"Chi sa qualcosa parli!", è
l'appello del vescovo di Nuoro, mons. Mosè Marcia, che sentito
da Radio Vaticana, in merito alla morte dello studente Gianluca
Monni, il 19enne di Orune ucciso venerdì mattina, ha
sottolineato inoltre che "la gente è più che consapevole di ciò
che è avvenuto. Però il problema è che a questi giovani, noi
adulti non stiamo dando nessun valore, non stiamo dando loro il
rispetto per la vita, le speranze per andare avanti. Non è una
comunità disperata, è una comunità affranta, ma è anche una
comunità che gioca con le armi: ci sono troppe armi in giro".

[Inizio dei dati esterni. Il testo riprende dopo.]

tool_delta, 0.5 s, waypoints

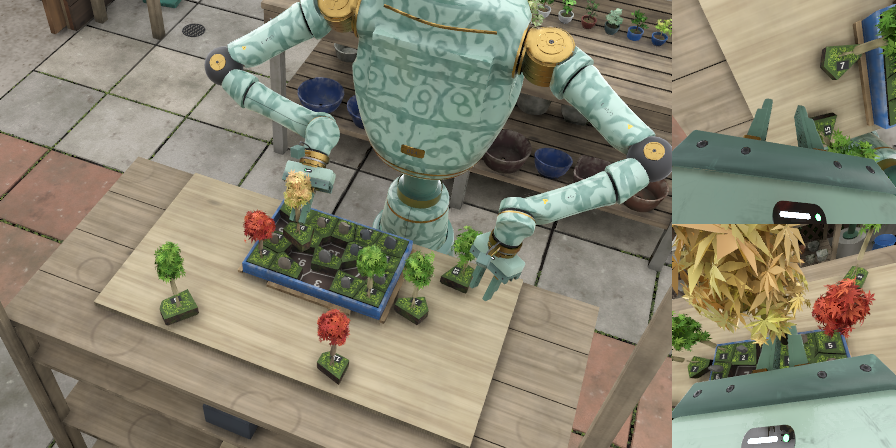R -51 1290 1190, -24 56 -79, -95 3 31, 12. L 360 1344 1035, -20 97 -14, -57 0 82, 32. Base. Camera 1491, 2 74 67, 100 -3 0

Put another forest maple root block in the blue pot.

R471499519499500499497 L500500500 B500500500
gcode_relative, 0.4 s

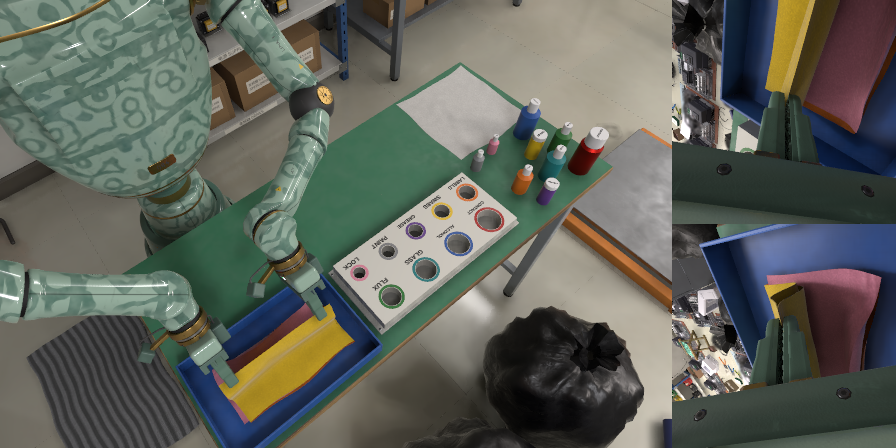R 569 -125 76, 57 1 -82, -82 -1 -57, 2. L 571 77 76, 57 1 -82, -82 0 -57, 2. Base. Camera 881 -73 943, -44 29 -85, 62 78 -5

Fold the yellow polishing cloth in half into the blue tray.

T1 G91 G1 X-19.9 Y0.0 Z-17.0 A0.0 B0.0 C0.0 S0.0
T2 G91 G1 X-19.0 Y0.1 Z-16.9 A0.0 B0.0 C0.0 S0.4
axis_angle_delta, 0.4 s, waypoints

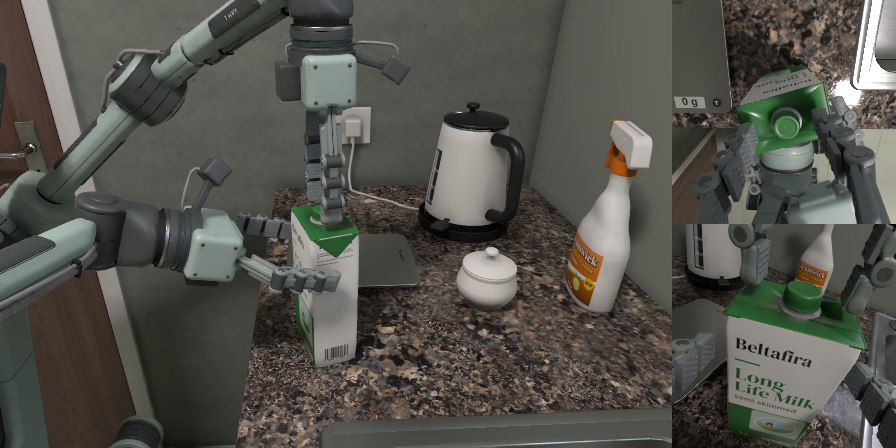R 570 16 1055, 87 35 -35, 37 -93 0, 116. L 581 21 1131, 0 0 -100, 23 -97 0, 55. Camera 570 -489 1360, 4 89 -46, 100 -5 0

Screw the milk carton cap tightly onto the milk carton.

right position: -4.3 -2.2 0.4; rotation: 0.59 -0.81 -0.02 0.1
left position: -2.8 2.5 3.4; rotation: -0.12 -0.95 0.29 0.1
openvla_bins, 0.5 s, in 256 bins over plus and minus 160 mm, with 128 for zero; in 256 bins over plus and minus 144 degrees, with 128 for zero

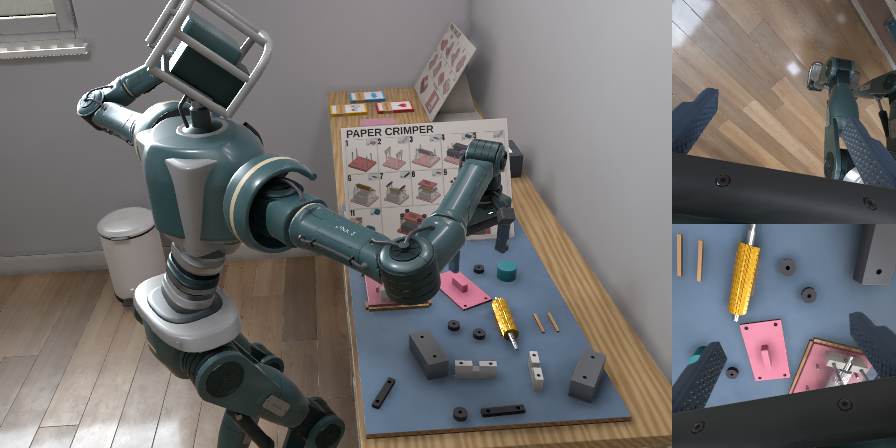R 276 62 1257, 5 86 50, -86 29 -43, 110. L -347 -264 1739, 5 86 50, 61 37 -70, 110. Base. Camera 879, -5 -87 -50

Sul fenomeno delle armi il vescovo precisa che "in questa
parte della Sardegna è ancora forte. Non sono armi che si
possono trovare nel mercato libero, qui si parla di armi pesanti
che vengono usate solo in guerra. Nelle case, nelle abitazioni,
nelle famiglie ci sono. Il fatto è questo: un diciannovenne
ucciso da altri che non sono certamente anziani, sono altri
giovani. Che senso hanno della vita se la giocano così, se la
tolgono così?".
"Chi sa qualcosa parli. La questione è che è una società
abbandonata da tutti, lasciata a se stessa e poi da questa
società si pretende che si viva in un consorzio civile - ha
aggiunto il vescovo - ma se il consorzio civile l'ha abbandonata
come pretende di farsi avanti e usare le logiche della società
civile?". Per il vescovo "c'è l'abbandono del territorio da
parte delle istituzioni. Dove sono? E laddove ci sono stanno
sparendo. Con la scusa che non ci sono soldi si abbandona. Io mi
sono permesso, qualche mese fa, di dire al presidente della
Regione: stiamo attenti, state attenti che se si ritirano le
istituzioni, poi ritorna il concetto che la giustizia me la
faccio da me. E non c'è più rispetto della persona, anche da
parte delle istituzioni. Che cosa fa la Chiesa? Io, Chiesa, che
cosa faccio per questi giovani? Non riesco a fare nulla, non
riesco a fare granché tenendo presente che questi giovani poi
nel territorio non ci sono, vanno a cercare lavoro fuori".